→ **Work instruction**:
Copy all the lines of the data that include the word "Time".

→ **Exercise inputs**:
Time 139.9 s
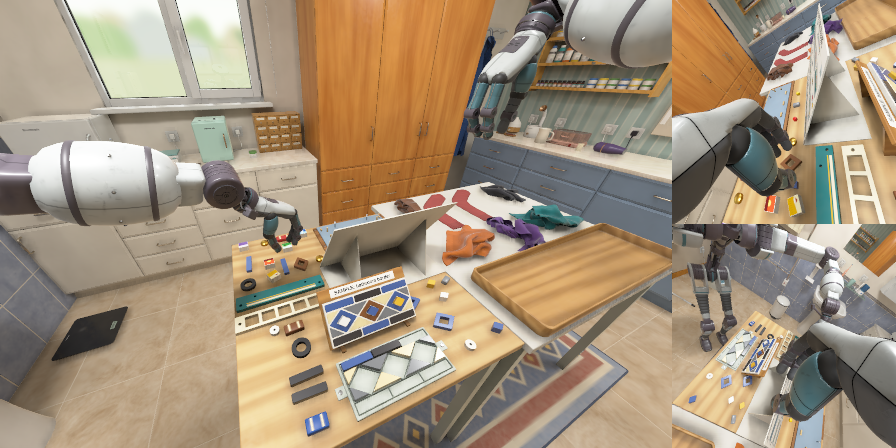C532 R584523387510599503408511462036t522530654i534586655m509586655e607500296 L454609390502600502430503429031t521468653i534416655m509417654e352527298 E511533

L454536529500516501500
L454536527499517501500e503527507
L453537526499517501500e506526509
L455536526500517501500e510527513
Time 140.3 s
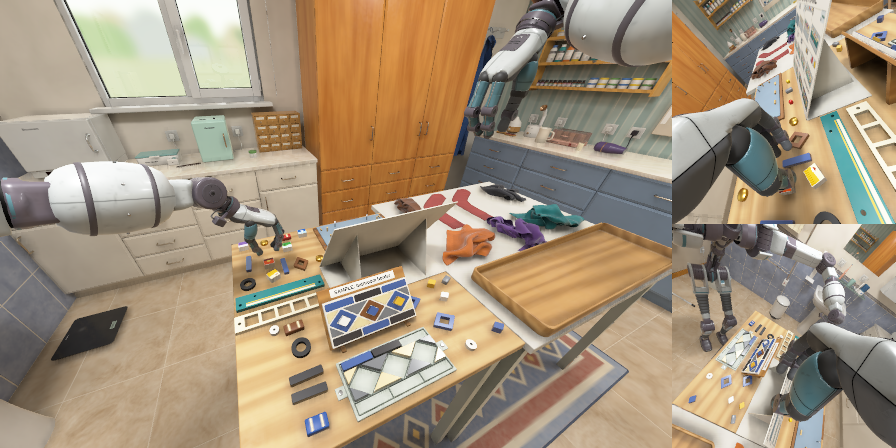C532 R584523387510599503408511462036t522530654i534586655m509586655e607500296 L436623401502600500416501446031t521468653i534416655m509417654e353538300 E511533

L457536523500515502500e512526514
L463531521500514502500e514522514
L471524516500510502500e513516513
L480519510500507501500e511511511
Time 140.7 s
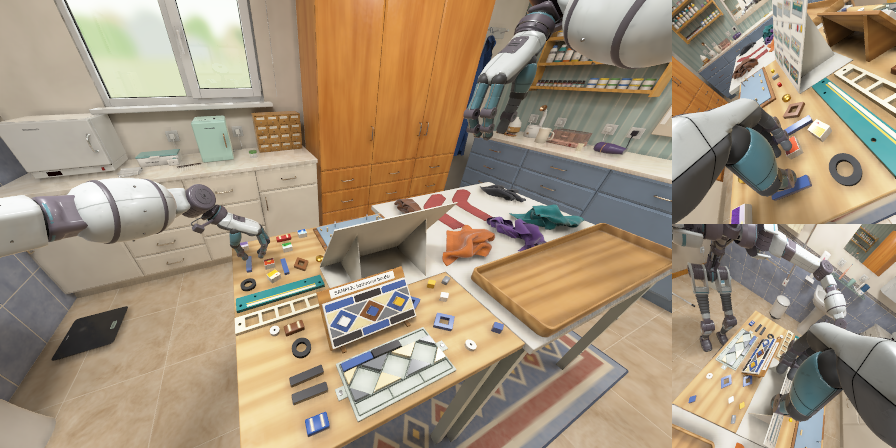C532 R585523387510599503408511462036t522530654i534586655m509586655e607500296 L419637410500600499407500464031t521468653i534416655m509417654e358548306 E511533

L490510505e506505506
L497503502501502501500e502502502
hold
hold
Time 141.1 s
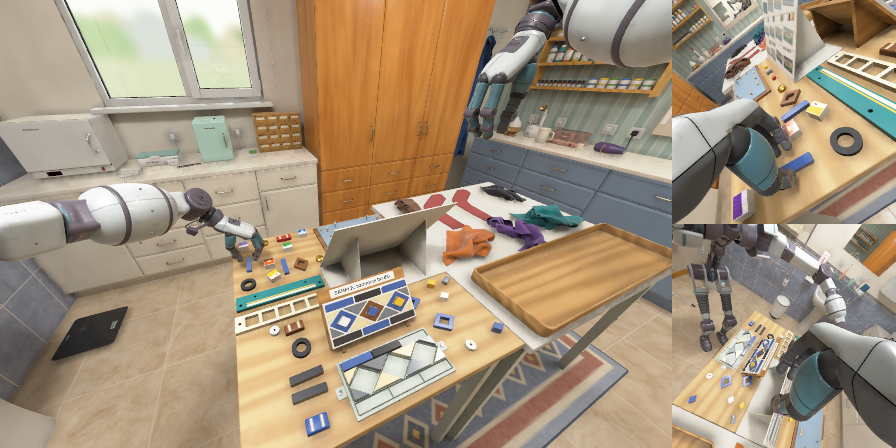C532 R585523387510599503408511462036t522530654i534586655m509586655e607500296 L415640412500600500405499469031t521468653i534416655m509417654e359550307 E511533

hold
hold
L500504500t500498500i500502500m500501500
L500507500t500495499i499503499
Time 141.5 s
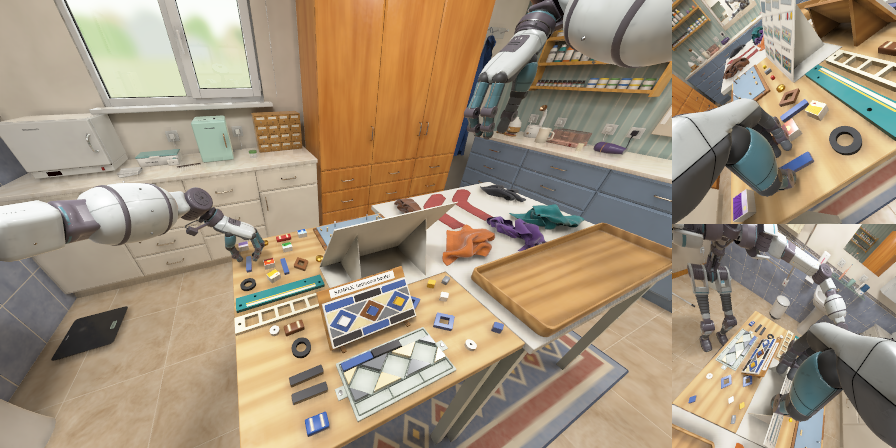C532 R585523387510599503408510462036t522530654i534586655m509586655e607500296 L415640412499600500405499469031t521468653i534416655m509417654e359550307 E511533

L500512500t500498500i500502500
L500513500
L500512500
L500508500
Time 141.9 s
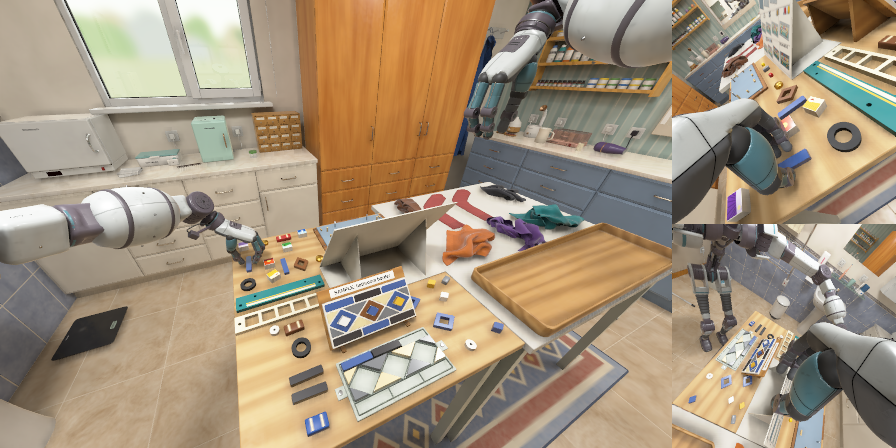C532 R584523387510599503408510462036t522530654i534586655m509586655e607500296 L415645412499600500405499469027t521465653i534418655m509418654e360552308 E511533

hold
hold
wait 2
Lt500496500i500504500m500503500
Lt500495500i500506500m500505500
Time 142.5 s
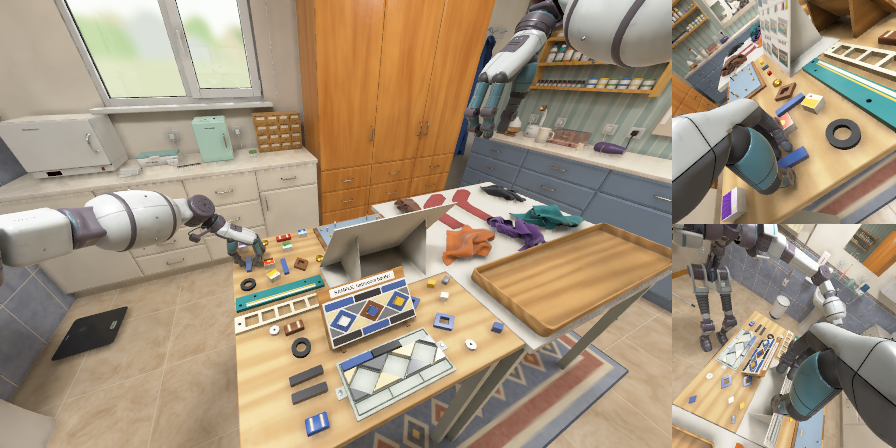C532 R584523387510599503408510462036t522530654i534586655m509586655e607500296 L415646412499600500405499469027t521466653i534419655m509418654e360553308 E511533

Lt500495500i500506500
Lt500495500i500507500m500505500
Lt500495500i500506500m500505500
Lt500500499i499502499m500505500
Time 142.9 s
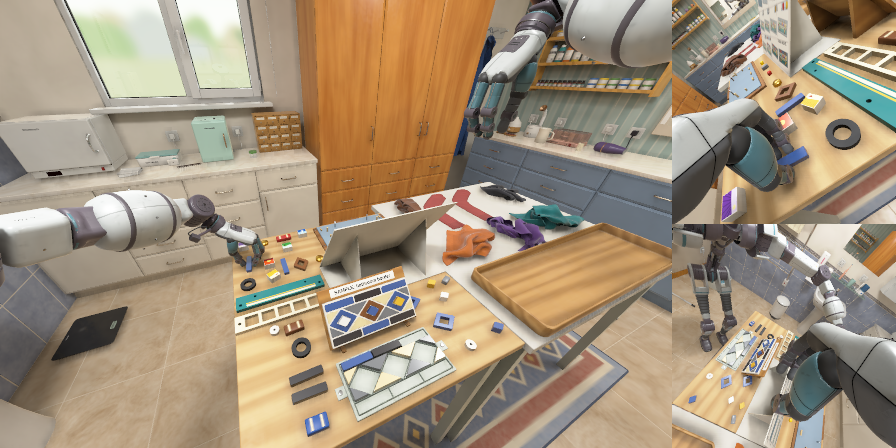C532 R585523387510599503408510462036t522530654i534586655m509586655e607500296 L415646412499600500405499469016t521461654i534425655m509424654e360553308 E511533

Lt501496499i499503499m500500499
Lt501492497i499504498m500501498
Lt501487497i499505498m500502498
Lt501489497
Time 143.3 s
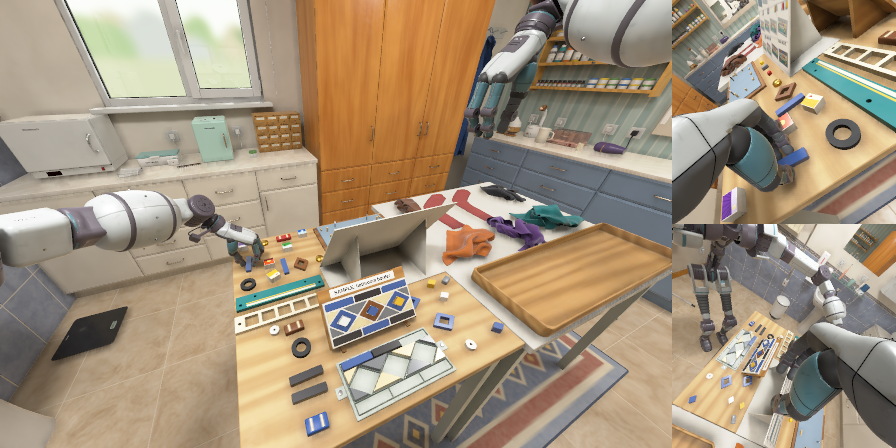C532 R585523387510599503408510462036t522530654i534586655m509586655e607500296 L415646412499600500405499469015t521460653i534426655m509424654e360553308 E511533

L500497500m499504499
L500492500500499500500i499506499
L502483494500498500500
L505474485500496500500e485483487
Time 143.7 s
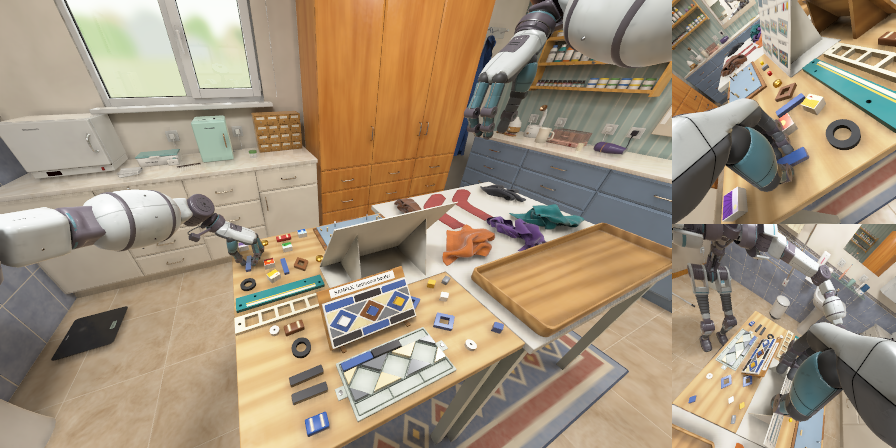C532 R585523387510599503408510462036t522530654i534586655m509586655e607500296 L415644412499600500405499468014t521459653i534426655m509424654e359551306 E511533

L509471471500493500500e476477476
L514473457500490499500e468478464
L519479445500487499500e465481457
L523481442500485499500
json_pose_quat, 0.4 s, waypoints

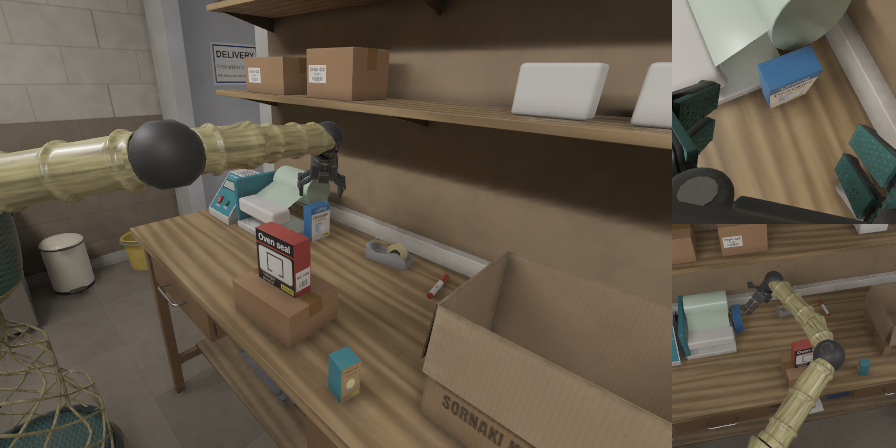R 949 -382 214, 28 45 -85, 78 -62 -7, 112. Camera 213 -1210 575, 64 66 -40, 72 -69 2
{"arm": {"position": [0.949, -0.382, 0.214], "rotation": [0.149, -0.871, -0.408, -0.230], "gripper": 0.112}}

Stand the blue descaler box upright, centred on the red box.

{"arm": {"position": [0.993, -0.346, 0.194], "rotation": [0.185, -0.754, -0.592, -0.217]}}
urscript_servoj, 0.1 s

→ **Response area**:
Time 139.9 s
Time 140.3 s
Time 140.7 s
Time 141.1 s
Time 141.5 s
Time 141.9 s
Time 142.5 s
Time 142.9 s
Time 143.3 s
Time 143.7 s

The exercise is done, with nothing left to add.